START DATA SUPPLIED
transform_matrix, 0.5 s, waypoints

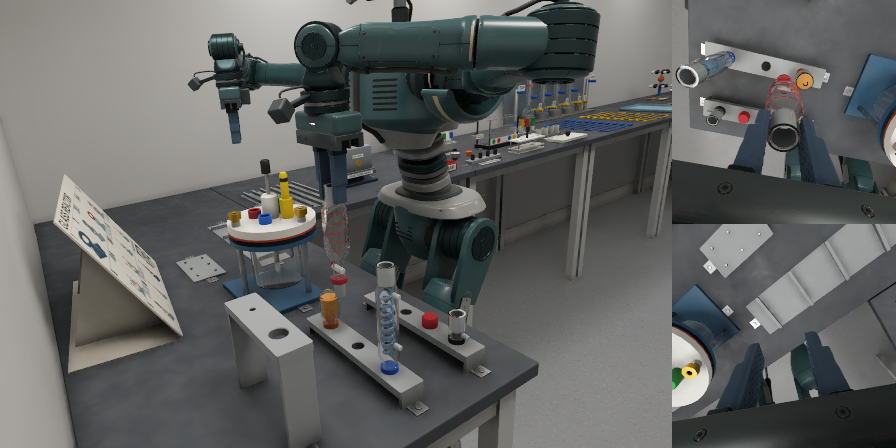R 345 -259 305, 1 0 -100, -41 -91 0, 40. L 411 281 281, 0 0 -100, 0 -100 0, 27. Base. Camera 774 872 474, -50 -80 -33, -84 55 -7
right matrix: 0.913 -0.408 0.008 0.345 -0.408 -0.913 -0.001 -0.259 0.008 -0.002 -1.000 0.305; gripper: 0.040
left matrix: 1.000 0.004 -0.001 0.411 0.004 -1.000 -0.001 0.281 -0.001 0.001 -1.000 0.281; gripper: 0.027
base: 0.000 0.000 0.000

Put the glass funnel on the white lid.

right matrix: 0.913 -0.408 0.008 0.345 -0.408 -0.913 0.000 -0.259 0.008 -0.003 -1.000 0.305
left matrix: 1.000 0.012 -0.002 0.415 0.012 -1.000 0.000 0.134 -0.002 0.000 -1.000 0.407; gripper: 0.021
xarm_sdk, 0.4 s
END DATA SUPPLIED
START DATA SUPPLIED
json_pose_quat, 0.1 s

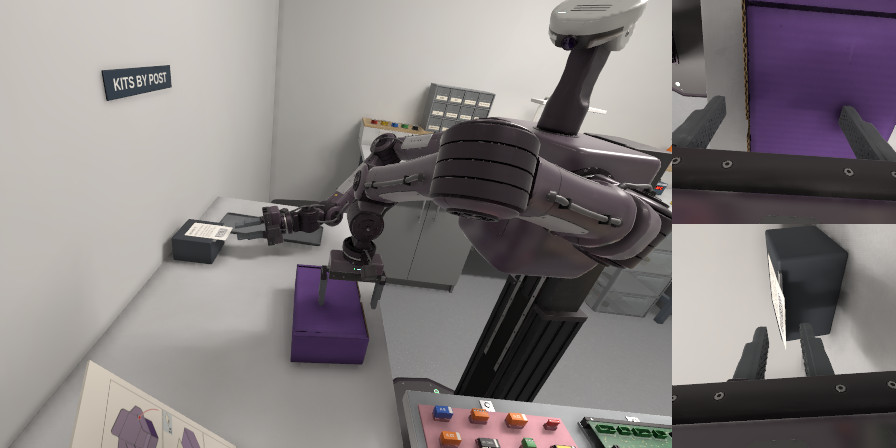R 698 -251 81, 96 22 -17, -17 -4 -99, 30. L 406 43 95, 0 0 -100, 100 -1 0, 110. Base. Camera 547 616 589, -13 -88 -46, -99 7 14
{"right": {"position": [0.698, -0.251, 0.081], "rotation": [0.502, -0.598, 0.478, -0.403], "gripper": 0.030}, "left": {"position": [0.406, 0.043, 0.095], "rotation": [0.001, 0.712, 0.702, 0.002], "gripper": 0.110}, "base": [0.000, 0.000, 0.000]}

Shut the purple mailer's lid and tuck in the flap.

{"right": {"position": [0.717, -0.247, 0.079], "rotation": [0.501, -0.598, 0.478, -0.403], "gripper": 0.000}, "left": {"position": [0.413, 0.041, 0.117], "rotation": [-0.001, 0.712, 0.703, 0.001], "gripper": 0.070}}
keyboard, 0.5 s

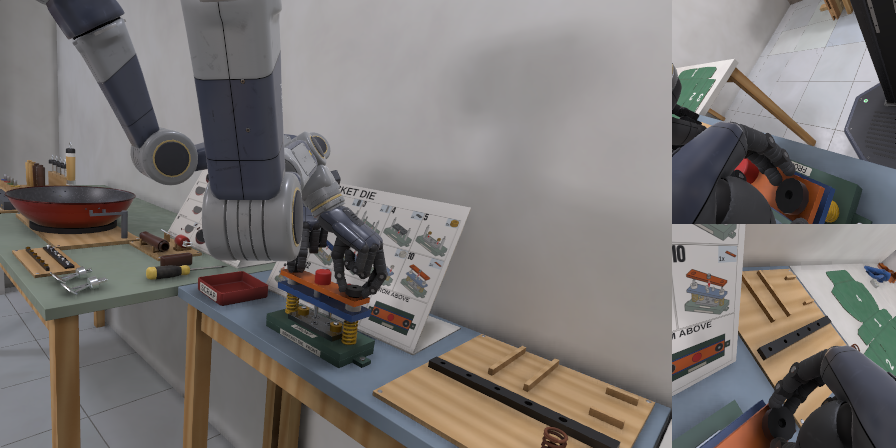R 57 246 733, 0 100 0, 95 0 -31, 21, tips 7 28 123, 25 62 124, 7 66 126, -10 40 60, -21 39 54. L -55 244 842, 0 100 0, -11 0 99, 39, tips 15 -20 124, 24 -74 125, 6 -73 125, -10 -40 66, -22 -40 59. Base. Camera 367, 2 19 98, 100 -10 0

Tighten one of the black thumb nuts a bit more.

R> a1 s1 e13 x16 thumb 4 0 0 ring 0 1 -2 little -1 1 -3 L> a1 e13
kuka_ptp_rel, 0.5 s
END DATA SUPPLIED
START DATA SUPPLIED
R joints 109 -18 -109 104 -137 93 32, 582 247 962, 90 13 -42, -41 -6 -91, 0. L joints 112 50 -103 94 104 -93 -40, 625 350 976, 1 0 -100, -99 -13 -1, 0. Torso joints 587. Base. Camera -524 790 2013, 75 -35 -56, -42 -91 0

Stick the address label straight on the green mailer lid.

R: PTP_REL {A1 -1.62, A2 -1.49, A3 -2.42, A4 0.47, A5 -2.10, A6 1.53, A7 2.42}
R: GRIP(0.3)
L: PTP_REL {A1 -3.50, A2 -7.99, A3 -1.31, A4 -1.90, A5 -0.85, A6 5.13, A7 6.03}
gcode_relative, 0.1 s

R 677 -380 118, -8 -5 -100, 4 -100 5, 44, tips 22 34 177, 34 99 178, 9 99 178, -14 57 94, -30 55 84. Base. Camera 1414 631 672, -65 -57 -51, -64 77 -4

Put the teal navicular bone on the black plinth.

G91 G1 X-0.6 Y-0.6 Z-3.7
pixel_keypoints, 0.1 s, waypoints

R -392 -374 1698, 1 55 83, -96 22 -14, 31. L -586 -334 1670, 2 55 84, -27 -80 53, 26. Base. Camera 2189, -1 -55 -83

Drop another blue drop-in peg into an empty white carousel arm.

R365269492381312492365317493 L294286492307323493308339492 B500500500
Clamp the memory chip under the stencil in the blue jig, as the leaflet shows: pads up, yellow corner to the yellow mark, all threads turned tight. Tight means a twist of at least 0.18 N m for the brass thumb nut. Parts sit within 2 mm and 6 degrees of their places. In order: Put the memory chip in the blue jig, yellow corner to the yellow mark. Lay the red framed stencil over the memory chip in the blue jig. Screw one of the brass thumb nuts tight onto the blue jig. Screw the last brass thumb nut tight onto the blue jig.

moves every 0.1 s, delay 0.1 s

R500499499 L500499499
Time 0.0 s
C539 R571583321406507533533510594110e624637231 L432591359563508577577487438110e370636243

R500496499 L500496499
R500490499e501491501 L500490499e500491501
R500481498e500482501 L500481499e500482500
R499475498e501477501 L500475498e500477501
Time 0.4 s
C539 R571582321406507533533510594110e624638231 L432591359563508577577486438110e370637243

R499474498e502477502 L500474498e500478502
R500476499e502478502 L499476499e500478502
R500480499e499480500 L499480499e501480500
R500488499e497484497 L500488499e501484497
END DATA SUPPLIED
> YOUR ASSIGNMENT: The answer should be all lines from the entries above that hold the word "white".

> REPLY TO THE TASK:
Put the glass funnel on the white lid.
Drop another blue drop-in peg into an empty white carousel arm.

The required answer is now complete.